Overall, it doesn’t feel like AI is hitting a wallit feels more like we’re moving into a more complex and less visible stage of progress.

samdiago's avatar

This was a really thought-provoking take on whether AI is actually slowing down or just evolving in less visible ways. It feels like a lot of the “AI is hitting a wall” narrative comes from what everyday users see, while the real progress is happening behind the scenes in areas like reasoning, coding, and complex problem-solving.

What’s interesting is that this gap between perceived capability and actual capability can create both underestimation and overhype at the same time. In practice, the challenge for organizations isn’t just about how fast AI is improving, but how effectively they can integrate it with real data, governance, and workflows.

That’s where more structured approaches to enterprise AI are becoming important. Platforms like https://www.solix.com/products/enterprise-ai/ focus on combining AI with data management and governance, which seems critical if we want these advances to translate into real-world impact.

Overall, it feels less like AI is hitting a wall and more like it’s entering a phase where progress is harder to interpret—but potentially more meaningful.

samdiago's avatar

Interesting perspective on whether AI is hitting a wall or simply evolving at a different pace than expected. The point about real-world adoption versus lab benchmarks is especially important, since many organizations still struggle to translate AI capabilities into consistent business value.

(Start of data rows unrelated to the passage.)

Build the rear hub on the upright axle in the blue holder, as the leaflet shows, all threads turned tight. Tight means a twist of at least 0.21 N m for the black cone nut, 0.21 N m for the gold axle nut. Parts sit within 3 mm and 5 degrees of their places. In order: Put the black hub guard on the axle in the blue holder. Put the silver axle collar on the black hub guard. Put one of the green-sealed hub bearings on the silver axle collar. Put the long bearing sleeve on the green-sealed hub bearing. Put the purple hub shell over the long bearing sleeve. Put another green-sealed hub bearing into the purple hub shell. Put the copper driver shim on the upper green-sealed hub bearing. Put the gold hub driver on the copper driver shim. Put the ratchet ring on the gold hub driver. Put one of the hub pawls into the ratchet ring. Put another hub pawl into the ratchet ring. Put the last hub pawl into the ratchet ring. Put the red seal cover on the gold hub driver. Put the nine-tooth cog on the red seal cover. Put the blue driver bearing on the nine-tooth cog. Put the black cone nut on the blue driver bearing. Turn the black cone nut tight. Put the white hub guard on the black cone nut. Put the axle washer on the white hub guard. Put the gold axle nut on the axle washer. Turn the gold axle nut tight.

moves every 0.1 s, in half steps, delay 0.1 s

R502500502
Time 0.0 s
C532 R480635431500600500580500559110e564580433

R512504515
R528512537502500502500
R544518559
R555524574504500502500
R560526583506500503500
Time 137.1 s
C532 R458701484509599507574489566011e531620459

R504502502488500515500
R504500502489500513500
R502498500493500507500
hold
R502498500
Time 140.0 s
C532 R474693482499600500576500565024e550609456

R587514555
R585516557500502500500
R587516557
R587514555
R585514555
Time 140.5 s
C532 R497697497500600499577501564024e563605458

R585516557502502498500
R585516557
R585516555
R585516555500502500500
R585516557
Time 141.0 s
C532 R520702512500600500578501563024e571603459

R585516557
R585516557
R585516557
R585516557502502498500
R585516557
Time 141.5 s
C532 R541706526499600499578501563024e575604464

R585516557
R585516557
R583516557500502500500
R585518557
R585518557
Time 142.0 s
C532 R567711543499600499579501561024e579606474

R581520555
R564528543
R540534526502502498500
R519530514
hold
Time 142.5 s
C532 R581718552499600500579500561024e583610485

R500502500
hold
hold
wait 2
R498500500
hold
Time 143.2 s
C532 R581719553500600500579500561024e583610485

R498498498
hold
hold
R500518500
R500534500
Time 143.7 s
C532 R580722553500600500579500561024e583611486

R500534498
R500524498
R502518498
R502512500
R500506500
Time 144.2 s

In several enterprise environments, the challenge is not just model performance but integrating AI into existing data systems, governance frameworks, and workflows. Without that alignment, even promising AI initiatives can fail to deliver meaningful outcomes at scale. There are also emerging approaches around enterprise AI platforms that focus on combining governance, data lifecycle management, and AI enablement in a more structured way, as discussed here: https://www.solix.com/products/enterprise-ai/

Curious whether the slowdown perception is more about limitations in the technology itself, or the complexity of integrating AI effectively within real-world enterprise environments?

Mark Shields's avatar

Do you also think there's a larger gap between where China appears to be and where they are?